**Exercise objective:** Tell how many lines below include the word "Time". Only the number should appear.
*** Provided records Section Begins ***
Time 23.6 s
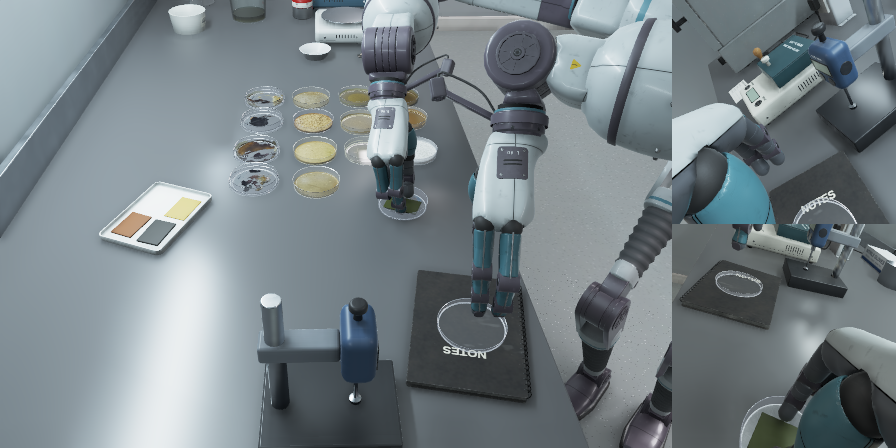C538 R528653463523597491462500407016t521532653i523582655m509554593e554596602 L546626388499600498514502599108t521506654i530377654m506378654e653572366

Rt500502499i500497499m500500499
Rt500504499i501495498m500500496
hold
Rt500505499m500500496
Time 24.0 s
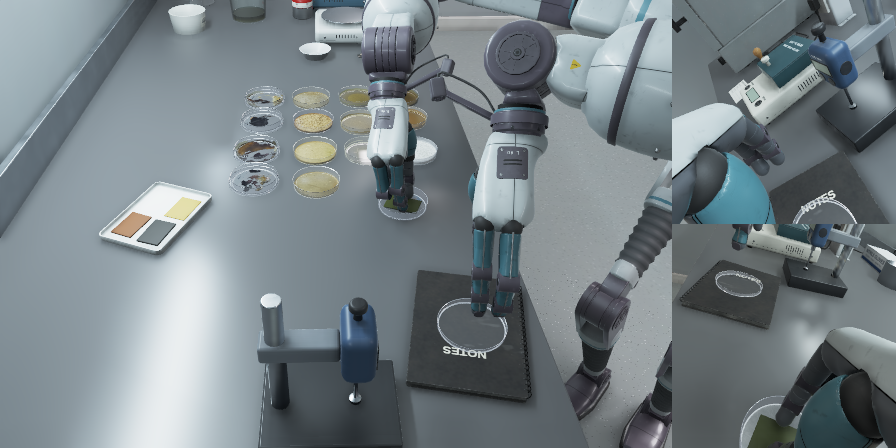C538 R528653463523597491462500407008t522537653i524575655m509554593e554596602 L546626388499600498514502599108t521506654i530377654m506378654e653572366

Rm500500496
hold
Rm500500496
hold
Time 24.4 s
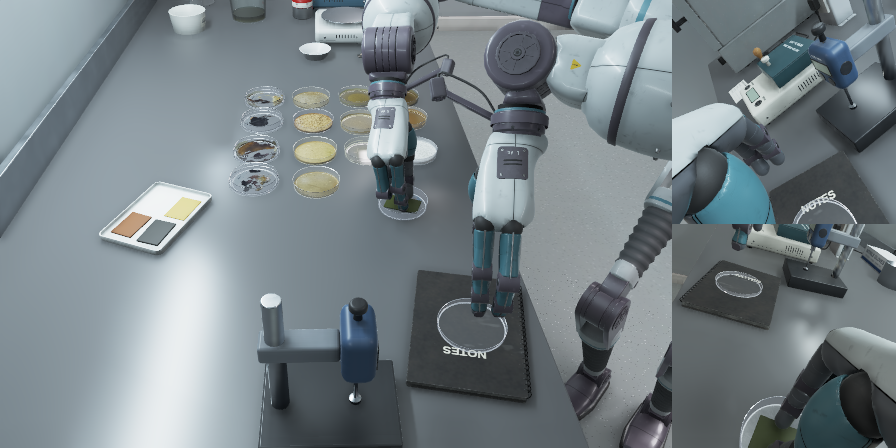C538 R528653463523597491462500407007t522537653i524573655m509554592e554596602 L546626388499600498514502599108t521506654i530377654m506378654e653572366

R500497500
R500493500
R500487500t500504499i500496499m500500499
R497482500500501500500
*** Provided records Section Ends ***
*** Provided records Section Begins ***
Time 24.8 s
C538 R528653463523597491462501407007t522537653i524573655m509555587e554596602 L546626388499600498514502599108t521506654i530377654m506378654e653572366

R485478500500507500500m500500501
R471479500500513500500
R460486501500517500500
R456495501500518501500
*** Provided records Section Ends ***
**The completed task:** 4